Some studies suggest that large amounts of protein put too much pressure on the kidneys, which can cause issues.

However, studies have also concluded that these occurrences were linked to those with pre-existing kidney issues.

So, is there a definite link between how much protein you eat and kidney problems? Not necessarily.

Dehydration – Studies have also shown that individuals with extremely high protein levels were also severely dehydrated.

By simply drinking more water—especially for those who are highly active—can easily prevent hydration, and really has nothing to do with how much protein you eat and when.

Weight Gain – Many individuals who want to lose weight, and spend a great deal of time paying attention to what they eat and all of their free time at the gym will absolutely shed weight and burn fat.

However, as individuals continue this routine, the body will begin converting food into energy, building muscle.
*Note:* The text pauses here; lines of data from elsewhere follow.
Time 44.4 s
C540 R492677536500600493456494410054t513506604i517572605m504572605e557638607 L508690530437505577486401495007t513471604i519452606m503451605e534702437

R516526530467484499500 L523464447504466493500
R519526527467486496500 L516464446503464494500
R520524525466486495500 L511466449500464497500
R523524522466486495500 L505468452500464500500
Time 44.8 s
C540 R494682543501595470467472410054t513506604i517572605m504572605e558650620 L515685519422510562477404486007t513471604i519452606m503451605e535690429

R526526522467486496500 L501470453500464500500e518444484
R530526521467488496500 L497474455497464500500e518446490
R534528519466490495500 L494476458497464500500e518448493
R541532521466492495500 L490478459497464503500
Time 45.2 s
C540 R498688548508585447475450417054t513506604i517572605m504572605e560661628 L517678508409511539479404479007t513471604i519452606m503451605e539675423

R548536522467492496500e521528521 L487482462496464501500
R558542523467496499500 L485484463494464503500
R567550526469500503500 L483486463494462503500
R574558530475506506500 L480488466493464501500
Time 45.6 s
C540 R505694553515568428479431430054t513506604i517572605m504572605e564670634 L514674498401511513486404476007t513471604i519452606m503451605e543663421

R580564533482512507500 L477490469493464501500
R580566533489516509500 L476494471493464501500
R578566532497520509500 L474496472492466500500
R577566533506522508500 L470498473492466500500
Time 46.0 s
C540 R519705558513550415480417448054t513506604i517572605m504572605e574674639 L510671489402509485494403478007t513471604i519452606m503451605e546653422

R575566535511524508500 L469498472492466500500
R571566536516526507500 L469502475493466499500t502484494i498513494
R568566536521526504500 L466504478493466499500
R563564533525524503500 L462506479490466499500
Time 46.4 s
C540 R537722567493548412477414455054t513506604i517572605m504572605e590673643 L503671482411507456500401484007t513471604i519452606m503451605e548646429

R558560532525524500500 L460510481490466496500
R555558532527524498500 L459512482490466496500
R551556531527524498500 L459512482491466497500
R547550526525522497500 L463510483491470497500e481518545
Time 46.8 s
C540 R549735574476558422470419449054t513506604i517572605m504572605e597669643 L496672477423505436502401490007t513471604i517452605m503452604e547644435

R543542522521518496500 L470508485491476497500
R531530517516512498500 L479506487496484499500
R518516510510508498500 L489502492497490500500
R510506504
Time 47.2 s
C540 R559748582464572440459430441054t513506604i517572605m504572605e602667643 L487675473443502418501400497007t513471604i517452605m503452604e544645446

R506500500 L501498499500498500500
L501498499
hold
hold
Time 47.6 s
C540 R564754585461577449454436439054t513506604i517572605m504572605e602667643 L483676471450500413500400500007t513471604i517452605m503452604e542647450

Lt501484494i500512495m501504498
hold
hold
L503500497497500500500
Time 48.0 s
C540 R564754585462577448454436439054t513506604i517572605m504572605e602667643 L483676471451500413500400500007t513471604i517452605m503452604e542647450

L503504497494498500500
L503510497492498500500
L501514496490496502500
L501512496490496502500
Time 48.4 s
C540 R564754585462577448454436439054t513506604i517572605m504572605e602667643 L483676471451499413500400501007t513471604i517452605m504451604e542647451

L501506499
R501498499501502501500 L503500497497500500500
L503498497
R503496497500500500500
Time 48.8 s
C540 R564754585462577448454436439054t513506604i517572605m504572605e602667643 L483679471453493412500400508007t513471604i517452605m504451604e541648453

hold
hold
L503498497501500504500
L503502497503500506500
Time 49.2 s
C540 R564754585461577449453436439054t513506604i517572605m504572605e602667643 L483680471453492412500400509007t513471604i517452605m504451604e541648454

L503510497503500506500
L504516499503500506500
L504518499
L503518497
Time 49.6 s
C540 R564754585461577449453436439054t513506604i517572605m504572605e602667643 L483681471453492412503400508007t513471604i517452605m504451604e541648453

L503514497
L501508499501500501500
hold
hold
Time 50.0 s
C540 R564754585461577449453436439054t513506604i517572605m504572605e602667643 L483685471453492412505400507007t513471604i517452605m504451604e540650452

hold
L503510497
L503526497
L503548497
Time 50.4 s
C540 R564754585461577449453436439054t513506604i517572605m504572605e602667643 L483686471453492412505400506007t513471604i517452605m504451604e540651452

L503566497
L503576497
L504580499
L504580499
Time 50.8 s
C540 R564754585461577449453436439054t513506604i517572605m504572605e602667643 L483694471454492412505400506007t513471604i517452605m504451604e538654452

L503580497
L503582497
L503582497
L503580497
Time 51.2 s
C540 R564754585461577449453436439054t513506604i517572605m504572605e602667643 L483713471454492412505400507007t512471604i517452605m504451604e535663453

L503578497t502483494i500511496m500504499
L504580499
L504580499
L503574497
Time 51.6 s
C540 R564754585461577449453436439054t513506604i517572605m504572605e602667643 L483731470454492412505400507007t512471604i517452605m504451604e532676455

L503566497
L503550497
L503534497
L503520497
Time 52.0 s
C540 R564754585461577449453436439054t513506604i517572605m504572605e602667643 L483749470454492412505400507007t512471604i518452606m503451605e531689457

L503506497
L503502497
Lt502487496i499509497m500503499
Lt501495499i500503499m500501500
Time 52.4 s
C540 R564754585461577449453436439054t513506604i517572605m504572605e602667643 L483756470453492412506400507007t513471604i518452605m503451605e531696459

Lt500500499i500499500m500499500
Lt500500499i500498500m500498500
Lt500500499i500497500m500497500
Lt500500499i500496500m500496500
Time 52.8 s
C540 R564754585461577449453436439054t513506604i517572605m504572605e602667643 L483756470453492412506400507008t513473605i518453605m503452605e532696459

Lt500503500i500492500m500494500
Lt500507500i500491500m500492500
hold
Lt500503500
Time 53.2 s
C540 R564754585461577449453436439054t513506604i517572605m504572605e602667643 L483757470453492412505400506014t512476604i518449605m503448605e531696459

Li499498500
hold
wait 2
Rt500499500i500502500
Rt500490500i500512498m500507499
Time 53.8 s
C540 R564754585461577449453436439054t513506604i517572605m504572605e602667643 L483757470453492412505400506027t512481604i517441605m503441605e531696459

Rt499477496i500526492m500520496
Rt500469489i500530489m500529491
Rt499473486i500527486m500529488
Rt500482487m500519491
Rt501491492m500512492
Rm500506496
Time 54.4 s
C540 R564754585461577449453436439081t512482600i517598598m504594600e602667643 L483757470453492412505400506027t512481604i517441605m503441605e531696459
Remember, muscle weighs more than fat.

If you are working hard at the gym and to stick to your diet, but you stopped seeing the scale move weeks ago, then this is likely because you have begun replacing fat with muscle.

So, weight loss that is associated with an increased protein intake isn’t necessarily a bad thing.

All in all, the human body can handle consuming and digesting large amounts of protein at once, so don’t worry too much about how much protein you eat in one sitting.

Yes, there are some things to watch out for when increasing your protein intake, but none of these reasons by any means should keep you from consuming protein.



In conclusion, regardless of whether you want to try a low-carbohydrate diet, high-protein diet, low-calorie diet or a combination of both the three, the best weight-loss diet is one that is rich with high-quality protein sources.

Determining the ideal weight-loss diet or high protein diet really depends on YOU—your gender, your body type, your age, your health and fitness levels and your weight-loss goals.

Furthermore, if you have specific dietary preferences or if you are a vegan or a vegetarian, then getting high-quality protein sources is more of a challenge, but with the information we have supplied in this article, you are now armed with information on the best plant-based protein to include in every meal.

All in all, increasing your protein intake and reducing caloric intake isn’t necessarily dangerous, as long as you are smart about what you eat, how much, and how well you stay hydrated.

Regardless of your dietary preferences, body type or fitness level, increasing protein intake will help burn fat, build muscle mass, and help you lose weight.